Nel libro riveliamo che, oltre a Roberto, ad ammalarsi e a morire di dovere ci furono altri tre componenti della sua squadra. Il tumore lo ha vinto ma Roberto ha lasciato molti semi che dobbiamo far germogliare: ci lascia una capacità di guardar al futuro anche quando la morte era vicina. C’è una scena che amo raccontare che dimostra chi era Roberto. Quando lo va a trovare un suo collega e amico, lo invita a non pensare più alla Terra dei Fuochi, ai trafficanti di veleni che avevano smaltito illegalmente e che forse avevano vinto la loro battaglia, visto che non erano neanche stati inquisiti, Roberto risponde piccato, a modo suo, da testardo, a volte con le cattive maniere, che non si risparmiava battute anche taglienti se era il caso. “Ti stai ad amalgamare, non è finito un cazzo”, disse e poche ore dopo morì. Questa è la testimonianza di chi fosse Roberto Mancini. Anche Monica, la moglie, sottolinea che avrebbe voluto un’attenzione e un risarcimento da parte della Camera dei Deputati, che non ci è stato, ma un risarcimento vero anche verso il Paese, sarebbe restituire i responsabili alla giustizia.
La moglie di Roberto ricorda questa vicenda più con rabbia o con orgoglio?
La moglie ricorda questa vicenda con il grandissimo orgoglio di essere stata la compagna di una persona straordinaria e che lo era anche nella sua ironia e nella sua normalità. Monica racconta che, quando sentì di essere stato definito un eroe, si mise in mezzo alla sala, aprì le braccia e disse: “Peccato che ho dimenticato il mantello in tintoria”.
Ma sicuramente c’è anche la rabbia, che poi era la rabbia di Roberto: quella di un’informativa sepolta in Procura e la rabbia per una Camera dei Deputati disattenta a questa vicenda.
C’è altro: Roberto è morto senza aver ricevuto una sola telefonata dai vertici della Polizia, come raccontiamo nel libro.
Anche tu hai ricevuto minacce e soprattutto un’intercettazione telefonica preoccupa circa la tua sicurezza. Eppure continui il tuo lavoro…

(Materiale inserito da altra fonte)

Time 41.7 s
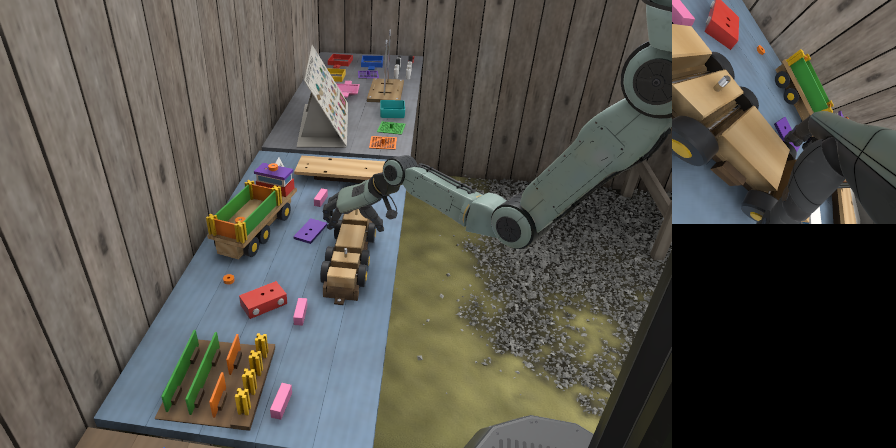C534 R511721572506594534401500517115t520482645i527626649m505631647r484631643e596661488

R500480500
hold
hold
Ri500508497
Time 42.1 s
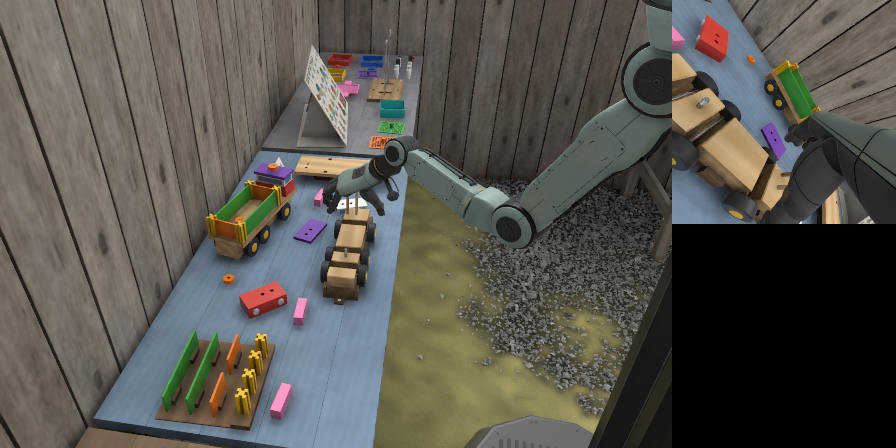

Io faccio il cronista e racconto il crimine. Se poi, nel fare il tuo lavoro, racconti persone che poi vengono condannati, allora ti arrivano le minacce: io ho fatto solo il mio dovere, come fanno altri giornalisti, io do solo le notizie, racconto quello che so.
“Io, morto per dovere”, però, è anche un libro inchiesta…
Sì, è un libro-testimonianza ma anche d’inchiesta: abbiamo dedicato un intero capitolo all’informativa, con i nomi e i cognomi indicati da Roberto, e raccontiamo cosa fanno oggi questi soggetti. Molti di loro, infatti, sono ancora operativi e si occupano ancora di rifiuti. Per la prima volta poi pubblichiamo l’ultima informativa di Roberto Mancini, 20 pagine con altri nomi in contatto con il dominus dell’ecomafia Cipriano Chianese.